如果把softmax看作一个1-layer tree,每个单词都是一个叶节点, 因为需要归一化所以计算每个单词的概率的复杂度是$O(V)$。Hierarchical Softmax只是把1-layer变成了multi-layer，在不增加embedding大小的情况下（V个叶节点，树有V-1个inner node), 把计算每个单词概率的复杂度降低到$O(logV)$，直接用从root到叶节点的路径来计算每个单词的概率。树的构造作者选用了huffman tree,优点在于高频词从root到leaf的路径会比低频词更短，这样可以进一步加速训练，具体细节可以来看这篇博客human coding

例如下图（图片来源）

$$
\begin{align}
P(Horse) &= P(0,left)\cdot P(1,right)\cdot P(2,left)
\end{align}
$$

那具体上面的p(0,left)要如何计算呢？

每一个node都有自己的embedding $v_n{(w,j)}$, 既单词w路径上第j个node的embedding,输入输出的单词内积，变为输入单词和node的内积，每个单词的概率计算如下

\[p(w=w_o) = \prod_{j=1}^{L(w)-1}\sigma([n(w,j+1) = ch(n(w,j))] \cdot {v_{n(w,j)}}^{T} h)
\]

不得不说这个式子写的真是生怕别人能看懂>_<

$[n(w,j+1) = ch(n(w,j))]$ 是个啥？ch是left child，$[\cdot]$只是用来判断path是往左还是往右

\[\ [\cdot] =
\begin{cases}
1 & \quad \text{if 往左} \\
-1 & \quad \text{if 往右}
\end{cases}
\
\]

所以

\[\begin{align}
p(n,left) &= \sigma(v_n^T\cdot h )\\
p(n, right) &= \sigma(-v_n^T\cdot h )= 1- \sigma(v_n^T\cdot h )
\end{align}
\]

对应上面的模型推导，hidden->ouput的部分发生变化, 损失函数变为以下

\[E= -log P(w=w_j|w_I) = - \sum_{j=1}^{L(w)-1}log([\cdot]v_j^T h)
\]

每次output单词对应的路径上的embedding会被更新，预测任务变为该路径上每个inner_node应该往左还是往右。

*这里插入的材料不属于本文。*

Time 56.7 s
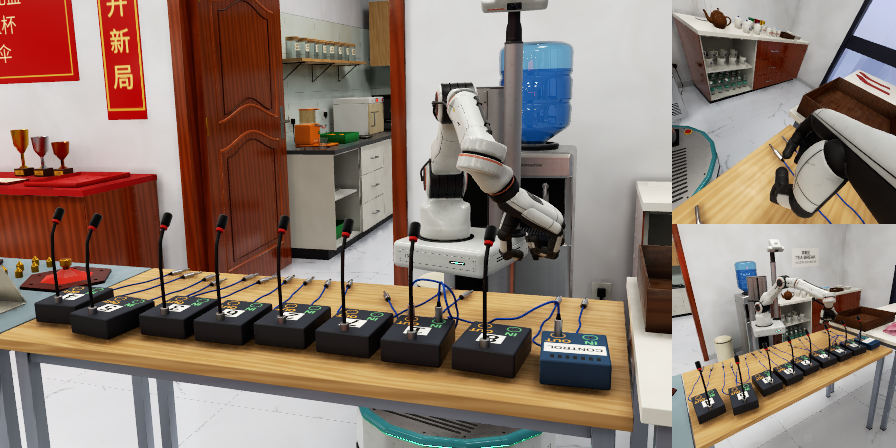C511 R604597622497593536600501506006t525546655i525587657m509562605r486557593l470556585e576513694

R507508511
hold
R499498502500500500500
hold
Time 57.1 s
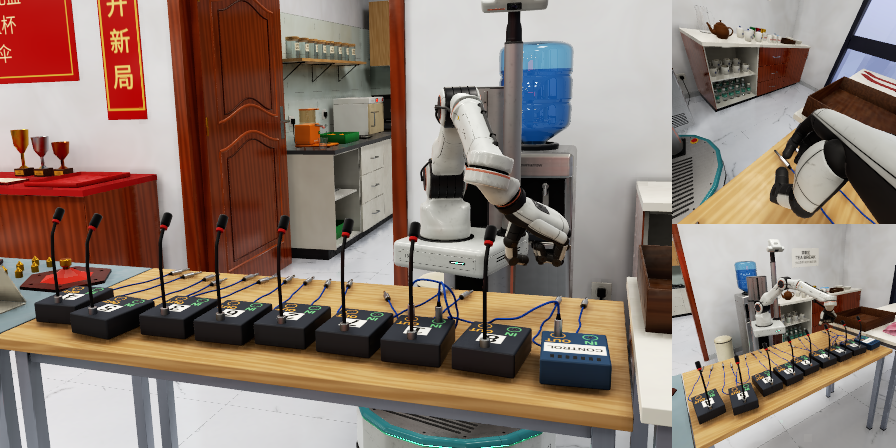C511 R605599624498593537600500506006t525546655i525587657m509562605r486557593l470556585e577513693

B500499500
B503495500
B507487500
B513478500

简单的huffman Hierarchy softmax的实现如下

class TreeNode(object):

    total_node = 0

    def __init__(self, frequency, char = None , word_index = None, is_leaf = False):

        self.frequency = frequency

        self.char = char # word character

        self.word_index = word_index # word look up index

        self.left = None

        self.right = None

        self.is_leaf = is_leaf

        self.counter(is_leaf)

    def counter(self, is_leaf):

        # node_index will be used for embeeding_lookup

        self.node_index = TreeNode.total_node

        if not is_leaf: TreeNode.total_node += 1

    def __lt__(self, other):

        return self.frequency < other.frequency

    def __repr__(self):

        if self.is_leaf:

            return 'Leaf Node char = [{}] index = {} freq = {}'.format(self.char, self.word_index, self.frequency)

        else:

            return 'Inner Node [{}] freq = {}'.format(self.node_index, self.frequency)

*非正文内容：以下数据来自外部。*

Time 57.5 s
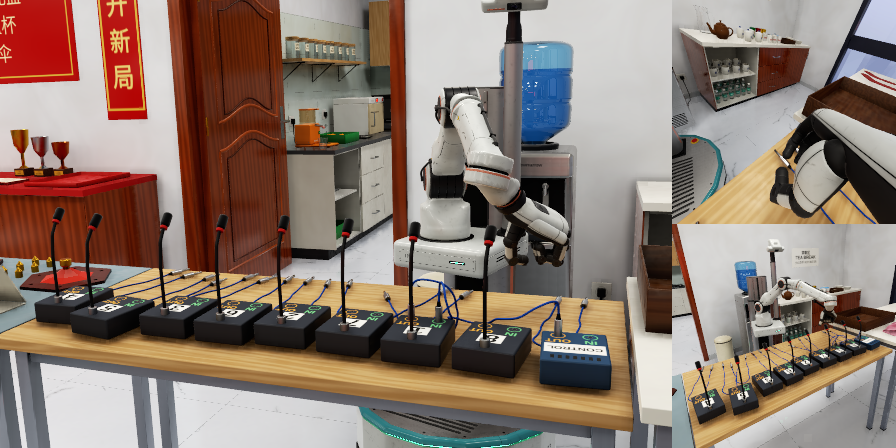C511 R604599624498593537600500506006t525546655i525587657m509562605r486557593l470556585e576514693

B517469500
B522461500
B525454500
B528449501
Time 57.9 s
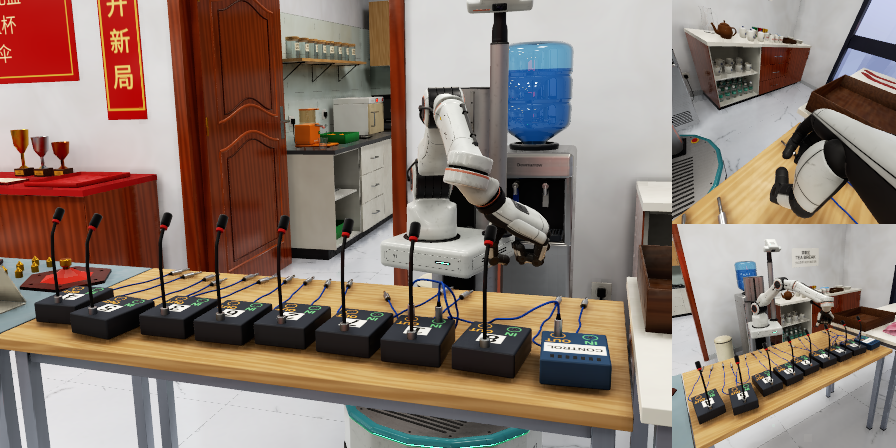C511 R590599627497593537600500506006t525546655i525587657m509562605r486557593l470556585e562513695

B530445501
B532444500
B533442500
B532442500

class HuffmanTree(object):

    def __init__(self, freq_dic):

        self.nodes = []

        self.root = None

        self.max_depth = None

        self.freq_dic = freq_dic

        self.all_paths = {}

        self.all_codes = {}

        self.node_index = 0

    @staticmethod

    def merge_node(left, right):

        parent = TreeNode(left.frequency + right.frequency)

        parent.left = left

        parent.right = right

        return parent

    def build_tree(self):

        """

        Build huffman tree with word being leaves

        """

        TreeNode.total_node = 0 # avoid train_and_evaluate has different node_index

        heap_nodes = []

        for word_index, (char, freq) in enumerate(self.freq_dic.items()):

            tmp = TreeNode( freq, char, word_index, is_leaf=True )

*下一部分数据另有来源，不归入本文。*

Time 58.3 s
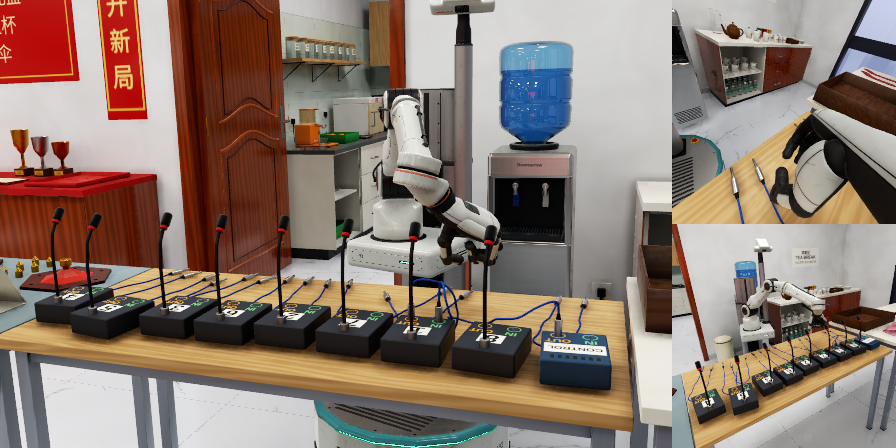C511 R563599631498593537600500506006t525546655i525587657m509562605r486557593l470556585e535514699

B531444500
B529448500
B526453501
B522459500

            heapq.heappush(heap_nodes, tmp )

        while len(heap_nodes)>1:

            node1 = heapq.heappop(heap_nodes)

            node2 = heapq.heappop(heap_nodes)

            heapq.heappush(heap_nodes, HuffmanTree.merge_node(node1, node2))

        self.root = heapq.heappop(heap_nodes)

    @property

    def num_node(self):

        return self.root.node_index + 1

    def traverse(self):

        """

        Compute all node to leaf path and direction: list of node_id, list of 0/1

        """

        def dfs_helper(root, path, code):

            if root.is_leaf :

                self.all_paths[root.word_index] = path

                self.all_codes[root.word_index] = code

                return

            if root.left :

                dfs_helper(root.left, path + [root.node_index], code + [0])

            if root.right :

                dfs_helper(root.right, path + [root.node_index], code + [1])

        dfs_helper(self.root, [], [] )

        self.max_depth = max([len(i) for i in self.all_codes.values()])

class HierarchySoftmax(HuffmanTree):

    def __init__(self, freq_dic):

        super(HierarchySoftmax, self).__init__(freq_dic)

    def convert2tensor(self):

        # padded to max_depth and convert to tensor

        with tf.name_scope('hstree_code'):

            self.code_table = tf.convert_to_tensor([ code + [INVALID_INDEX] * (self.max_depth - len(code)) for word, code

                                                     in sorted( self.all_codes.items(),  key=lambda x: x[0] )],

                                                   dtype = tf.float32)

        with tf.name_scope('hstree_path'):

            self.path_table = tf.convert_to_tensor([path + [INVALID_INDEX] * (self.max_depth - len(path)) for word, path

                                                    in sorted( self.all_paths.items(), key=lambda x: x[0] )],

                                                   dtype = tf.int32)

    def get_loss(self, input_embedding_vector, labels, output_embedding, output_bias, params):

        """

        :param input_embedding_vector: [batch * emb_size]

        :param labels: word index [batch * 1]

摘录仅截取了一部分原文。